Why, precisely, is $\{r \in \mathbb{Q}: - \sqrt{2} < r < \sqrt{2}\}$ clopen in $\mathbb{Q}$? Just going over some old notes and I realized I always took this for granted without actually fleshing out exactly why it is true. The set of all r is closed in $\mathbb{Q}$, because the set of all r is just all of the rationals in that interval, and obviously contains all of its limits. If you take its complement, the irrational numbers between $- \sqrt{2}$ and $\sqrt{2}$, what precisely can we say about this to conclude that the original set is clopen? i.e. why precisely is the complement open? Thanks.

$\Bbb Q$ inherits ist topology from $\Bbb R$. So if a set $U$ is open in $\Bbb R$, then $\Bbb Q \cap U$ is open in $\Bbb Q$, and the same thing goes for closed sets.

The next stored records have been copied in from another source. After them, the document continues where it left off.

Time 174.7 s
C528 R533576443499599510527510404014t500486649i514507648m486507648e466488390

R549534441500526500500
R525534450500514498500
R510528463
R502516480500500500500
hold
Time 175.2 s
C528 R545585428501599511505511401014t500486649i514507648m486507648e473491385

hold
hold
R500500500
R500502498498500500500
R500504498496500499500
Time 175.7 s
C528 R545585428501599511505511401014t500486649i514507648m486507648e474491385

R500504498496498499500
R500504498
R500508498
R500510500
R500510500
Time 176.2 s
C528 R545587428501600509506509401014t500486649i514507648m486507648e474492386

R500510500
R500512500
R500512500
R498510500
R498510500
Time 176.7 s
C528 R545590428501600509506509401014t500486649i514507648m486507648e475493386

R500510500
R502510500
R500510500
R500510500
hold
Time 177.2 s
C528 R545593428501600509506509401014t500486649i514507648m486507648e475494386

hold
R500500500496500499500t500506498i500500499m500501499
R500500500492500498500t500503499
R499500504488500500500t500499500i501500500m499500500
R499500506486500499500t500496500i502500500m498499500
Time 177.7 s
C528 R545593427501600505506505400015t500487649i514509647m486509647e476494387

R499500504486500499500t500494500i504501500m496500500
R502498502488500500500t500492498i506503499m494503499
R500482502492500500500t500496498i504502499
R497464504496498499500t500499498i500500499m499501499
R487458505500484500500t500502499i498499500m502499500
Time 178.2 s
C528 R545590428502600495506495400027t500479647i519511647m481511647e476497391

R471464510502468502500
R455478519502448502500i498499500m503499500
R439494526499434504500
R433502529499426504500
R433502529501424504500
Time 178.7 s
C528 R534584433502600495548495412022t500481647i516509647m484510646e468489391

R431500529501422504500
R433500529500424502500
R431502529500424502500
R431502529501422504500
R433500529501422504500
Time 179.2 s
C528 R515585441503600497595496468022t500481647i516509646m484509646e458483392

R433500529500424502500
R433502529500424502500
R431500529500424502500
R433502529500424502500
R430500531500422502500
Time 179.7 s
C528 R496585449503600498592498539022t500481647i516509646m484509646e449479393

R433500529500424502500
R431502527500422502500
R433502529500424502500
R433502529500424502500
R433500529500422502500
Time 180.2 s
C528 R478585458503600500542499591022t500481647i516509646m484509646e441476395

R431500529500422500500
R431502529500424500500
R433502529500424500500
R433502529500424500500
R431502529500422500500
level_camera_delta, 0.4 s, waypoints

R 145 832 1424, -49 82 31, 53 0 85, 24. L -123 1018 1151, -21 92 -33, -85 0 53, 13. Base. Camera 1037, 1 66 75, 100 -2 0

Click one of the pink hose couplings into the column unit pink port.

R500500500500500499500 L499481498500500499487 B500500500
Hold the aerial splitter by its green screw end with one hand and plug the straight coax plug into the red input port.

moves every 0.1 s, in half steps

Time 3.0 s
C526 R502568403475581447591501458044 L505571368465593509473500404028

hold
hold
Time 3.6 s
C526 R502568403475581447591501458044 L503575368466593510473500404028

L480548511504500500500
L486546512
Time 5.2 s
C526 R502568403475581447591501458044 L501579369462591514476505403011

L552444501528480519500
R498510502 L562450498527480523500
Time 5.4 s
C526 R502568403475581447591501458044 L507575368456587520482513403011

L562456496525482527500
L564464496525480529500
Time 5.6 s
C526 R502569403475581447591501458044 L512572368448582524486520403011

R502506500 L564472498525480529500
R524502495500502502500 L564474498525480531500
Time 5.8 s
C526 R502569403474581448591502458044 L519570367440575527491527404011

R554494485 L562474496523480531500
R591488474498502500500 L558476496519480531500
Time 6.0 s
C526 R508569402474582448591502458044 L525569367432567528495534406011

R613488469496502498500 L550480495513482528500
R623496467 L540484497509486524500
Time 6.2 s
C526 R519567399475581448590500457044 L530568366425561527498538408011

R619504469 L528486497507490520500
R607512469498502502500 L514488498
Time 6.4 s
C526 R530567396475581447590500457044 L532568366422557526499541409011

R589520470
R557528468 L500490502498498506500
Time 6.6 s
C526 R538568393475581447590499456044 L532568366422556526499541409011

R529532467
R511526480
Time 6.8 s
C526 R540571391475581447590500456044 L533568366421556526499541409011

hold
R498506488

Now, the funny thing is that your set is both the intersection of a closed interval in $\Bbb R$ with $\Bbb Q$ (namely $[-\sqrt 2, \sqrt 2] \cap \Bbb Q$), and it's the intersection of an open interval with $\Bbb Q$ (namely $(-\sqrt 2, \sqrt 2)\cap \Bbb Q$). Thus, from the topology it ingerits from $\Bbb R$, your set is both an open set and a closed set. That is why it's a clopen set.